The typical collateral profile will consist of EUR, USD and GBP cash or high-quality and liquid equities and fixed income securities.

Where possible, any cash collateral will be invested into HSBC Asset Management’s money market funds or, alternatively, in segregated accounts.

Speaking on SFT’s recent APAC-focused roundtable, Brian Leung, regional trading head for APAC, agency securities lending at Deutsche Bank, said: “ESG will be driving appetite and sentiment for sustainability investors so one should expect more opportunities to lend and borrow in highly-rated ESG names.”

The sustainable passive fund market has bloomed over the past year and soon the cumulative impact of their inability to lend will lead to a reckoning for the securities finance community which must prove its ESG credentials to those outside the market.

ESG ETFs chalked-up an “incredible” 223 per cent growth over 2020 achieving a new record of $189 billion AUM, according to TrackInsight.

ESG ETFs captured $97 billion of inflows last year and nearly 200 new funds were brought to market during the same period, with ESG set to become “a key battleground” for issuers over 2021, the global ETF analysis platform states.
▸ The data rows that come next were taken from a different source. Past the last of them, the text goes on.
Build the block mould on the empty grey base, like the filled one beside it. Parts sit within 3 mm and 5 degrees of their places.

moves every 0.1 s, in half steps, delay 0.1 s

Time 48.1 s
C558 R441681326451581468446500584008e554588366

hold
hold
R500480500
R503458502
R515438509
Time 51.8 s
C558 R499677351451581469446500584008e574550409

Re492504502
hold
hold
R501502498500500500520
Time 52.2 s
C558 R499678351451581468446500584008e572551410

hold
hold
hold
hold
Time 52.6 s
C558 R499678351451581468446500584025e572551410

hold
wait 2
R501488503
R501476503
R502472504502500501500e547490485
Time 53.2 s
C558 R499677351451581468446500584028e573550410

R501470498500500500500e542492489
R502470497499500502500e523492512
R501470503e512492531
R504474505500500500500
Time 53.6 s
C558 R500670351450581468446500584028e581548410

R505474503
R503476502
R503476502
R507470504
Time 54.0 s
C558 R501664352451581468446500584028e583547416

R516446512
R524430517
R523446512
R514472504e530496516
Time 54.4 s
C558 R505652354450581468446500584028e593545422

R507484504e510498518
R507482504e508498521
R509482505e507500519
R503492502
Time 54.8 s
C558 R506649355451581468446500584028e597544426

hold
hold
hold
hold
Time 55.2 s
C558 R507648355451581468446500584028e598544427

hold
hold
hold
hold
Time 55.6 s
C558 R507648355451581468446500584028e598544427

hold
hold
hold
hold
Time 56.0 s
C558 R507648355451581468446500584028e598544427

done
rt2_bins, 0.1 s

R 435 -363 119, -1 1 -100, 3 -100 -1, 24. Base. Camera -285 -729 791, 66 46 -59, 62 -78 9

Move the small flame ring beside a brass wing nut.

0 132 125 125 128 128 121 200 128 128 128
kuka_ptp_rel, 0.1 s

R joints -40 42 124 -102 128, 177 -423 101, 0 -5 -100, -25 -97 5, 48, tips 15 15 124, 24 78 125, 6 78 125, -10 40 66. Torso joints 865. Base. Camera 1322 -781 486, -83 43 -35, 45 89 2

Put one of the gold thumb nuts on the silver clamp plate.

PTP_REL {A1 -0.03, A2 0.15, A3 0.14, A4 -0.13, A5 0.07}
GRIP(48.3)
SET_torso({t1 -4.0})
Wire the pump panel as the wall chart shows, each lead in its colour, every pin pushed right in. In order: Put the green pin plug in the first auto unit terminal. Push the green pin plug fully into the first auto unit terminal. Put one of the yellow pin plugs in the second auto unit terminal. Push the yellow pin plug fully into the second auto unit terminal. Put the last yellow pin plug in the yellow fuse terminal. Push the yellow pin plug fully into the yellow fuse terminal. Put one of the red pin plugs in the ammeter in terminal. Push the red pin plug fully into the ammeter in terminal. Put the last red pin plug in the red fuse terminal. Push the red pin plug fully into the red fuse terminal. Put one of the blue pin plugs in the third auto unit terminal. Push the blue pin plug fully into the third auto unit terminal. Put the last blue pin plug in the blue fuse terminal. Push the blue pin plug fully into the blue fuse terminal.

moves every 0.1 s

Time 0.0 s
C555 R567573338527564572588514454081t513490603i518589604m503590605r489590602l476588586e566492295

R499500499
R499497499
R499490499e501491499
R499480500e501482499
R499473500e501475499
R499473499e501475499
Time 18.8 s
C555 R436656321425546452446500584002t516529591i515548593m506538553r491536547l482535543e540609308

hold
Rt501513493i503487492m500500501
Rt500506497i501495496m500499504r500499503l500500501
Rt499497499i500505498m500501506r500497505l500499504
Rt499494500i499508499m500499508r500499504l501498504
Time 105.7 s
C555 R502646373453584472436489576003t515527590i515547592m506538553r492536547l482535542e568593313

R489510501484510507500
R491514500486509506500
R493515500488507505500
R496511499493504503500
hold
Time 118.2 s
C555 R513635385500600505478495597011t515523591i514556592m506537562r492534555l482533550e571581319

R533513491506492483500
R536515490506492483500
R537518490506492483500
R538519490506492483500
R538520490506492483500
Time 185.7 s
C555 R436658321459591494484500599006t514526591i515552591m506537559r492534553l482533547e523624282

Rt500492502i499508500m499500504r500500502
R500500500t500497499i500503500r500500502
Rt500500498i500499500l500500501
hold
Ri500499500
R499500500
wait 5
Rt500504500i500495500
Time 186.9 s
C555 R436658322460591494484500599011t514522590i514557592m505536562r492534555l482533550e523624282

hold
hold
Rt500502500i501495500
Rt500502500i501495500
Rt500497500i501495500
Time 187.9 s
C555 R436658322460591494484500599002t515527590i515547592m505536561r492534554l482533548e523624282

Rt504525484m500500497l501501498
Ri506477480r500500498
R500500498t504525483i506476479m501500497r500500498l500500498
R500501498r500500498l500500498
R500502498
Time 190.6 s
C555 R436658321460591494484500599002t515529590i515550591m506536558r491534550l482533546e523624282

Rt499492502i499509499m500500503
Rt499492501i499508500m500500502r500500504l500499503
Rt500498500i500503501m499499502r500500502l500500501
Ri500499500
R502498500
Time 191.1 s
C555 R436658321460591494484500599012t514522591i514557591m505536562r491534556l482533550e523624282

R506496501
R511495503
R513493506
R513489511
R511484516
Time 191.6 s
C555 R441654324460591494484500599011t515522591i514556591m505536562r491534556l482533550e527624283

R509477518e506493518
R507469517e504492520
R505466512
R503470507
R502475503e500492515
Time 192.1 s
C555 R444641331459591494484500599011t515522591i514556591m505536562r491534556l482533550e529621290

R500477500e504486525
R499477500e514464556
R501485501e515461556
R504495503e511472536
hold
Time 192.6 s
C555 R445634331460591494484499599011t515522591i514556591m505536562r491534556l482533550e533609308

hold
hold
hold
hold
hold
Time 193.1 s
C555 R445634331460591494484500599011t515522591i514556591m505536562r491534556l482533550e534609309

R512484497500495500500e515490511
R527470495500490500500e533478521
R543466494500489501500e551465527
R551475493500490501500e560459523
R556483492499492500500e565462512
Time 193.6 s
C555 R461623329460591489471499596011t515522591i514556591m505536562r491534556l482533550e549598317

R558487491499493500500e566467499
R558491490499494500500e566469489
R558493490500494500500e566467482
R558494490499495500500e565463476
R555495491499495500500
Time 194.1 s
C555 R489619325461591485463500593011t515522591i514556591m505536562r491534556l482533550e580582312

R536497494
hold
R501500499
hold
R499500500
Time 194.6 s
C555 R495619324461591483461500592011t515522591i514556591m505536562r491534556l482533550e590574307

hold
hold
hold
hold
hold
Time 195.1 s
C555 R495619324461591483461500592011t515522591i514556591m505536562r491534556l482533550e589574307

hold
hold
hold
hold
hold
HSBC’s decision follows that of DWS, a German asset manager majority-owned by Deutsche Bank, which closed the lending programme of one of its long-standing ETFs in December as part of its switch from tracking a traditional FTSE index to an ESG-friendly one.

Similar to HSBC’s concerns, DWS passive product specialist structurer Zeb Saeed told SFT at the time that the need for restrictive collateral parameters and regular recalls creates “a number of other challenges and alters the economics of the securities lending function to the extent that it effectively erodes much of the potential revenue from lending”.